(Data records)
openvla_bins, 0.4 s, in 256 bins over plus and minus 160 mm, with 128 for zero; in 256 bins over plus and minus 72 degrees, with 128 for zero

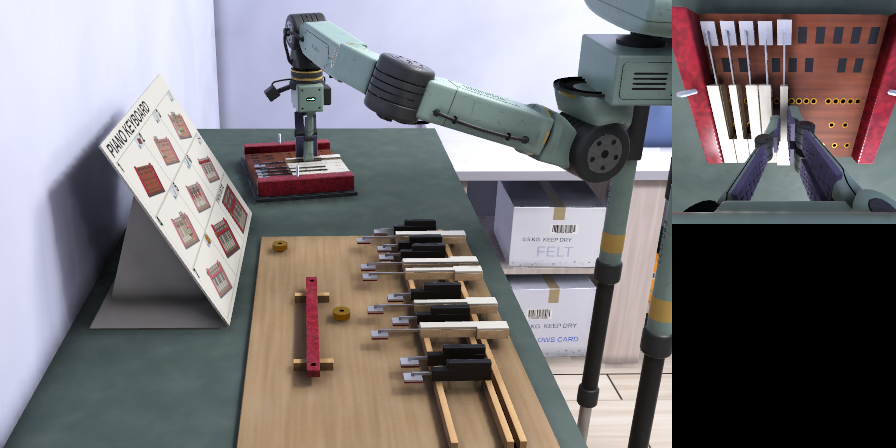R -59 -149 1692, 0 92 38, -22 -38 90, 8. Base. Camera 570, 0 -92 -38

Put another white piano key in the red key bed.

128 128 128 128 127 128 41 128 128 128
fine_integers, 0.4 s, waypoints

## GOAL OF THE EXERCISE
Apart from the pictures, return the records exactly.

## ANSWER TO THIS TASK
openvla_bins, 0.4 s, in 256 bins over plus and minus 160 mm, with 128 for zero; in 256 bins over plus and minus 72 degrees, with 128 for zero

R -59 -149 1692, 0 92 38, -22 -38 90, 8. Base. Camera 570, 0 -92 -38

Put another white piano key in the red key bed.

128 128 128 128 127 128 41 128 128 128
fine_integers, 0.4 s, waypoints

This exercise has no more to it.